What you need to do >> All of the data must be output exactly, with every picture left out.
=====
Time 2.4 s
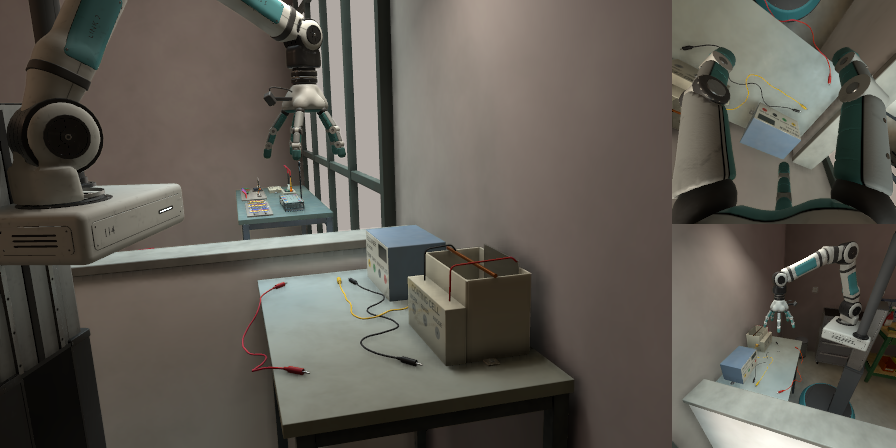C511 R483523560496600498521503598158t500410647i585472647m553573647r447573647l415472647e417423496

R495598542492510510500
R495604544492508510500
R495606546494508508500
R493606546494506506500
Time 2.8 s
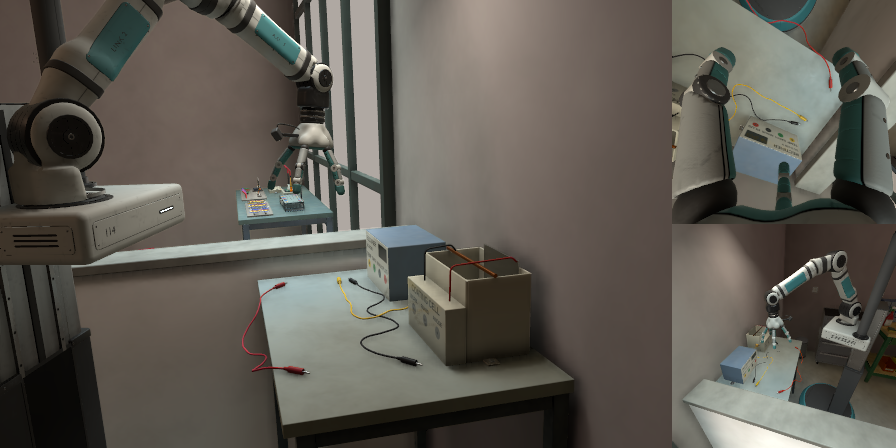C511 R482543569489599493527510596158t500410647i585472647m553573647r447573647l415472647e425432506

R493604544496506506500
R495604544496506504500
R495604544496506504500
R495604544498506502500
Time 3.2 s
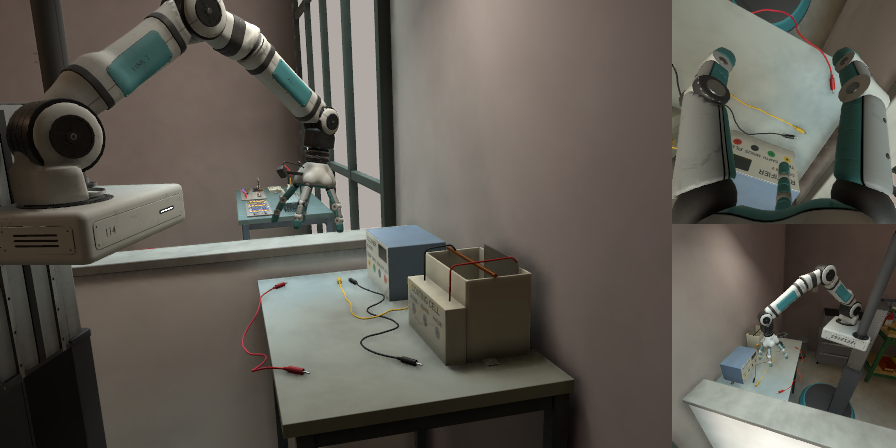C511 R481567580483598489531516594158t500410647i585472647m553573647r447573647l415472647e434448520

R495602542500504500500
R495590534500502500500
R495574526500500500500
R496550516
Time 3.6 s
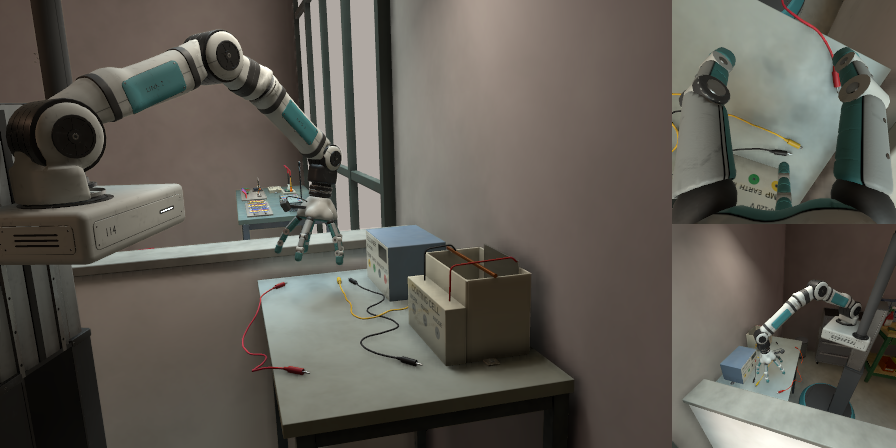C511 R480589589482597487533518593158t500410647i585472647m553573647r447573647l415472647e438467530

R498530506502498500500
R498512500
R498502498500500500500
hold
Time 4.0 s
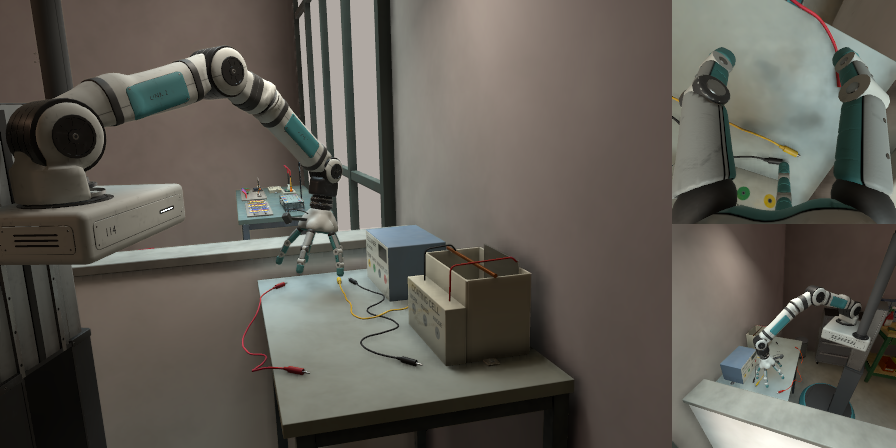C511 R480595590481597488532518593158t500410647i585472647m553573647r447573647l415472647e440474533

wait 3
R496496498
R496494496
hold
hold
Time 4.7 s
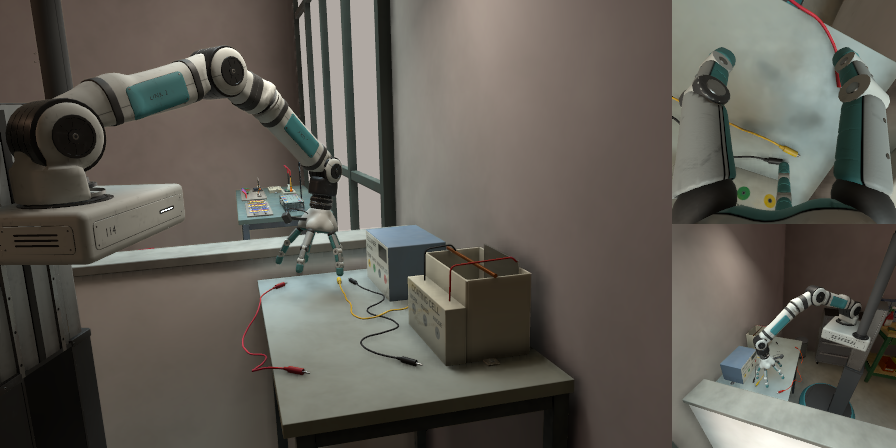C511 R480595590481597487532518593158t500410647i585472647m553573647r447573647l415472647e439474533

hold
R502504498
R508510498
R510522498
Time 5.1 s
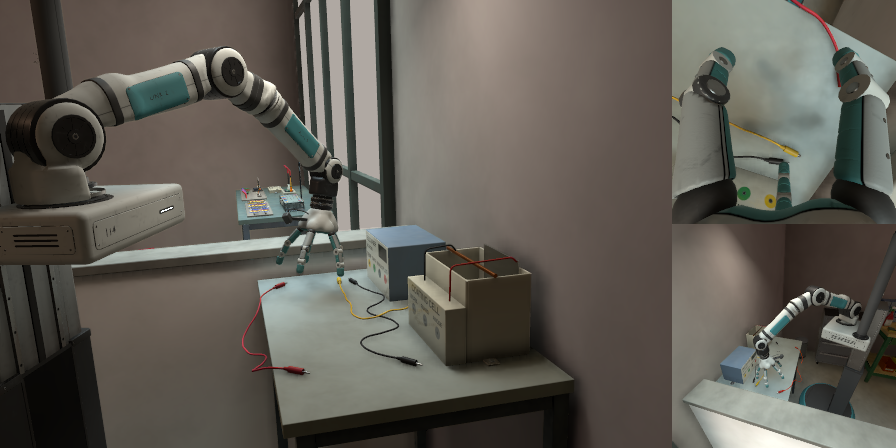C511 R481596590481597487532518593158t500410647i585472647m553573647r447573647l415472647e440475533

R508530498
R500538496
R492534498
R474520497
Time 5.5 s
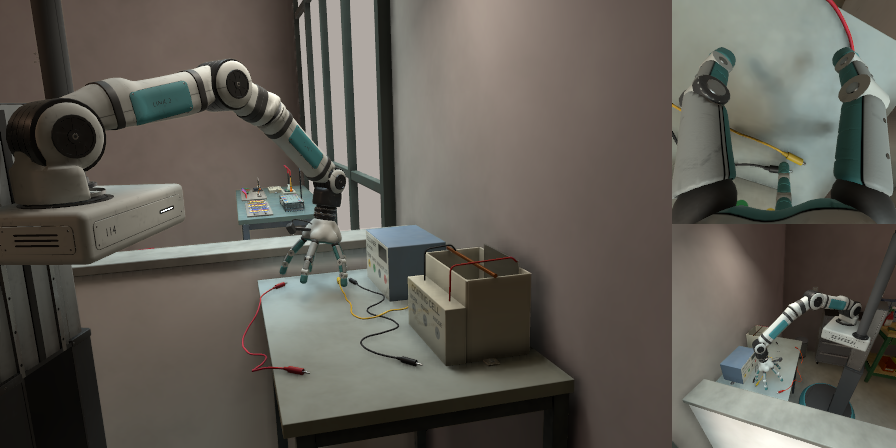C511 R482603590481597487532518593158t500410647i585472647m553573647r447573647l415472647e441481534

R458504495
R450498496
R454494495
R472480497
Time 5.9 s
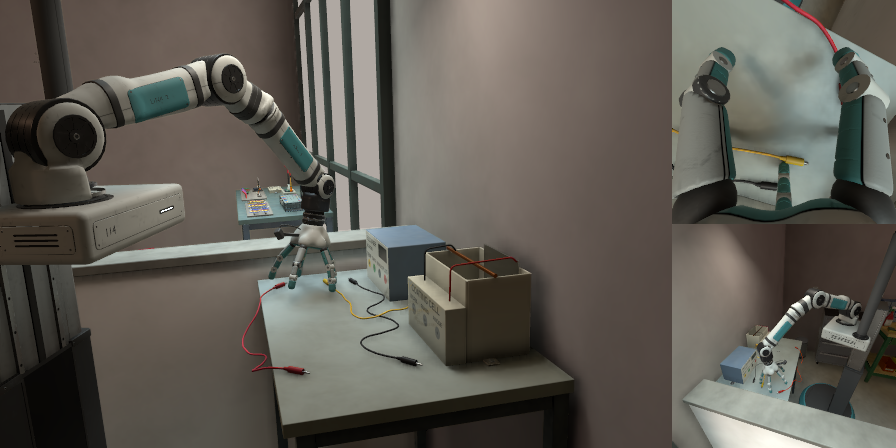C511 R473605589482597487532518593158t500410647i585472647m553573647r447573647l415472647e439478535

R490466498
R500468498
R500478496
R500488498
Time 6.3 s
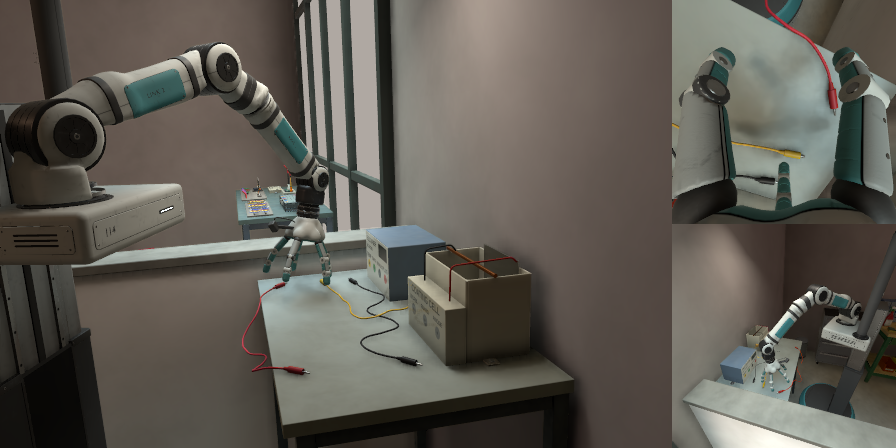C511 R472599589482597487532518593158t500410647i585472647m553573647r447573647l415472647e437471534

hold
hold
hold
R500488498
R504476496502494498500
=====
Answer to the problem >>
Time 2.4 s
C511 R483523560496600498521503598158t500410647i585472647m553573647r447573647l415472647e417423496

R495598542492510510500
R495604544492508510500
R495606546494508508500
R493606546494506506500
Time 2.8 s
C511 R482543569489599493527510596158t500410647i585472647m553573647r447573647l415472647e425432506

R493604544496506506500
R495604544496506504500
R495604544496506504500
R495604544498506502500
Time 3.2 s
C511 R481567580483598489531516594158t500410647i585472647m553573647r447573647l415472647e434448520

R495602542500504500500
R495590534500502500500
R495574526500500500500
R496550516
Time 3.6 s
C511 R480589589482597487533518593158t500410647i585472647m553573647r447573647l415472647e438467530

R498530506502498500500
R498512500
R498502498500500500500
hold
Time 4.0 s
C511 R480595590481597488532518593158t500410647i585472647m553573647r447573647l415472647e440474533

wait 3
R496496498
R496494496
hold
hold
Time 4.7 s
C511 R480595590481597487532518593158t500410647i585472647m553573647r447573647l415472647e439474533

hold
R502504498
R508510498
R510522498
Time 5.1 s
C511 R481596590481597487532518593158t500410647i585472647m553573647r447573647l415472647e440475533

R508530498
R500538496
R492534498
R474520497
Time 5.5 s
C511 R482603590481597487532518593158t500410647i585472647m553573647r447573647l415472647e441481534

R458504495
R450498496
R454494495
R472480497
Time 5.9 s
C511 R473605589482597487532518593158t500410647i585472647m553573647r447573647l415472647e439478535

R490466498
R500468498
R500478496
R500488498
Time 6.3 s
C511 R472599589482597487532518593158t500410647i585472647m553573647r447573647l415472647e437471534

hold
hold
hold
R500488498
R504476496502494498500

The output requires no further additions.